Swiber Holdings profit doubles to $25.6m
As revenue surged a blistering 59.3%.
Swiber Holdings Limited (Swiber), an integrated construction and support services provider to the offshore oil and gas industry, reported that the Group has achieved a 104.0% surge in net profit to US$25.6 million from US$12.5 million for the first quarter ended March 31, 2013 (1Q2013).
This was achieved on the back of a 59.3% jump in revenue to US$309.7 million over the same period, as the Group successfully executed on its full suite of services – Engineering, Procurement, Installation and Construction (EPIC), offshore marine and subsea services – mainly in Latin America, a market the Group entered in March 2012; and the Southeast Asia region, the company said in a release announcing its latest results.

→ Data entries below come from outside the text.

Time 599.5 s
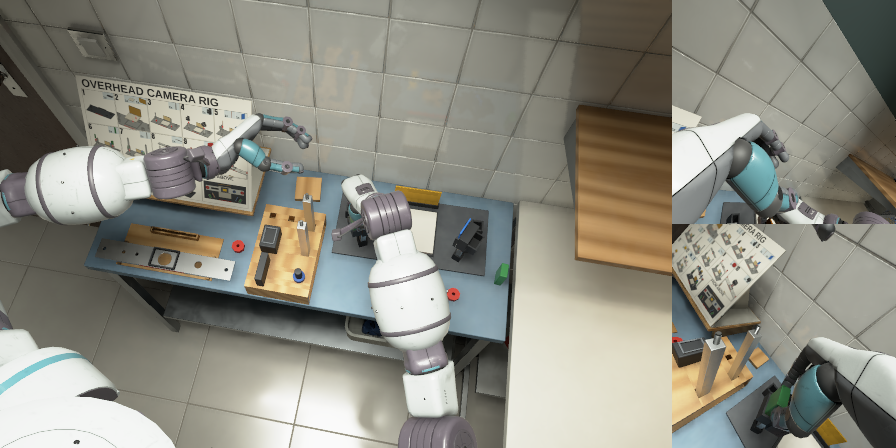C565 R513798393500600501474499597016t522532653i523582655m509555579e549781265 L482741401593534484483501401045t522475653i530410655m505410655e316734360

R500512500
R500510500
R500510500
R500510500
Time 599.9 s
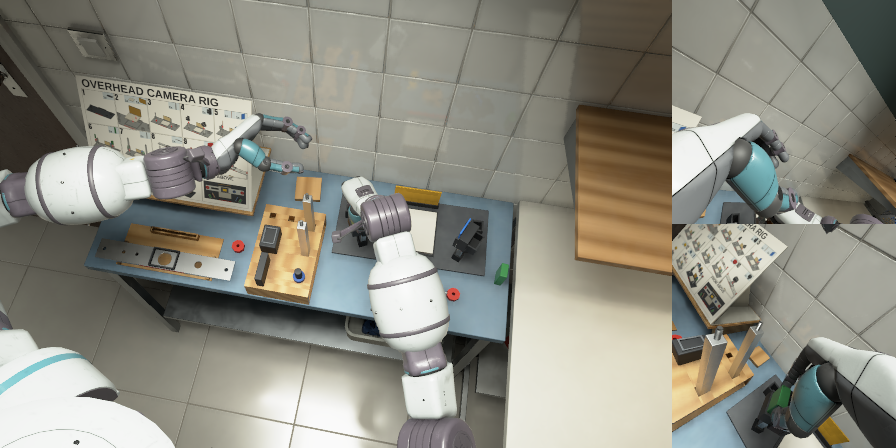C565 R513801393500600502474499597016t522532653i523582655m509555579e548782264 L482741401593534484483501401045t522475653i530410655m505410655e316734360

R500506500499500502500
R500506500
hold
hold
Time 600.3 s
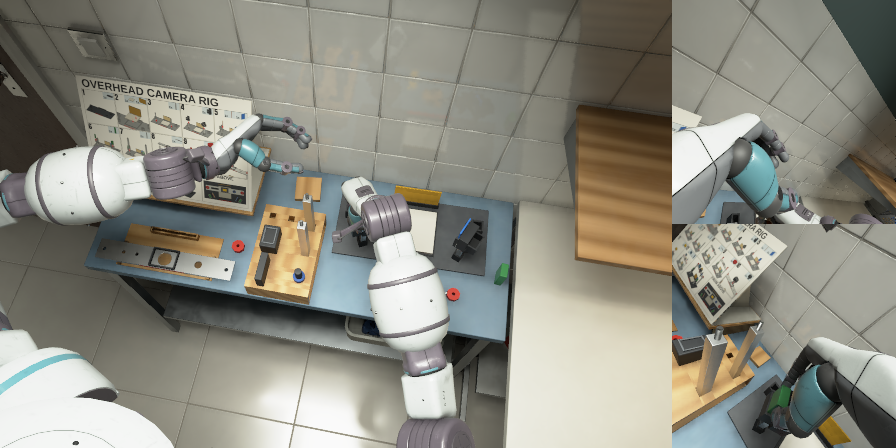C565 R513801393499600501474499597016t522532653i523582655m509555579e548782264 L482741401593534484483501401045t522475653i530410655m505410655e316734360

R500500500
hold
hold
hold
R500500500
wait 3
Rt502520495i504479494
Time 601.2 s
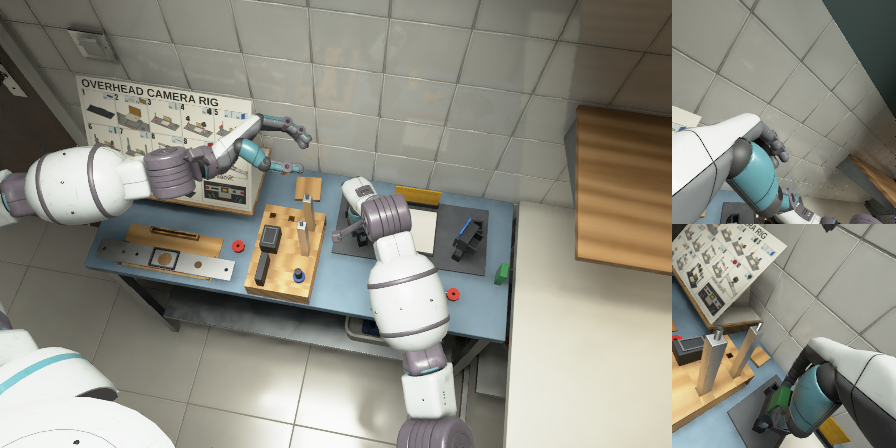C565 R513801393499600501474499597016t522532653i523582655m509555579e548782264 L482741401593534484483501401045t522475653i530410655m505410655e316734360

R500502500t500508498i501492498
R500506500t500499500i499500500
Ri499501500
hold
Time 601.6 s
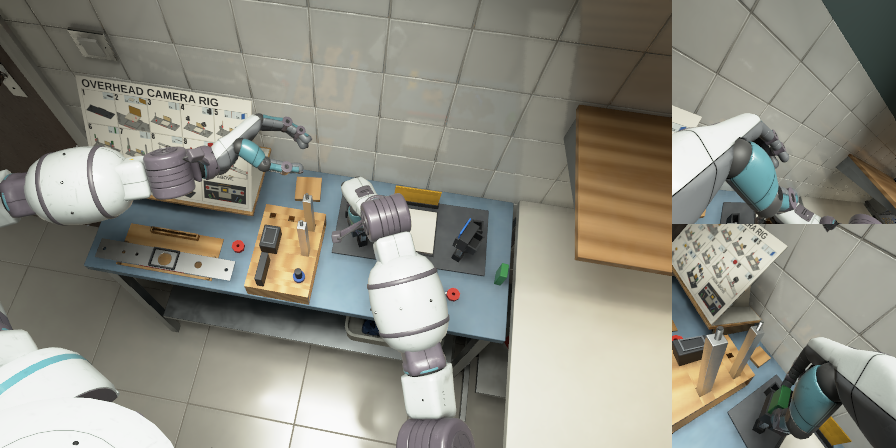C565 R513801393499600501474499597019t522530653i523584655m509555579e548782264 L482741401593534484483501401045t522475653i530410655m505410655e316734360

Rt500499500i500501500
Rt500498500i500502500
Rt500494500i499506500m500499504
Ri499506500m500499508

Gross profit margin held at a healthy level of 16.1% for 1Q2013, notwithstanding higher cost of sales in line with the rise in revenue.
Said Mr. Francis Wong, Group Chief Executive Officer and President of Swiber, “We are pleased to have made further inroads into Latin America. The Gulf of Mexico is one of the most exciting regions for the oil and gas industry today. From winning our first contract in this country in March last year, the region has grown rapidly to account for more than 26.4% of our revenue this quarter. We believe that this region still holds tremendous opportunities for us, as almost every global oil major is racing to explore and develop fields in this area.
“In the meantime, we have maintained our financial flexibility with our strong cash position and a Multicurrency Medium Term Note Programme in place, to provide us with the necessary financing to seize business opportunities globally as they arise.”
For 1Q2013, apart from robust revenue, Swiber’s bottomline was also boosted by a significant improvement in share of profit from associates and joint ventures, which rose 91.0% to approximately US$4.7 million with the delivery of higher profit from certain associates.
In line with business expansion, higher bank borrowings and issuance of debt securities, the Group incurred higher administrative expenses of US$14.7 million and finance costs of US$9.3 million respectively in 1Q2013, which had some impact on bottomline.
Swiber’s basic earnings per share, based on its 1Q2013 results, was 3.3 US cents from 1.5 US cents in 1Q2012, while net asset value per share rose to 81.7 US cents as at March 31, 2013, from 79.3 US cents as at FY2012.
After the April issue of S$160 million 7.125% fixed rate notes due 2017, Swiber has an additional capacity of S$320 million under the Multicurrency Medium Term Note (“MTN”) Programme. Together with cash and cash equivalents of US$155.8 million, the Group continues to have strong financial flexibility.
As at May 2013, Swiber’s order book stands strong at approximately US$1.1 billion.
Commenting on the prospects of 2013, Mr. Wong added, “The growing oil and gas demand continues to drive higher levels of upstream capex on new projects. Still, having the right technology would be of paramount importance for us to effectively capture the business opportunities that may arise. We will continue to stay ahead of the curve by adopting the latest engineering technologies to provide comprehensive and high value added solutions to our clients worldwide.”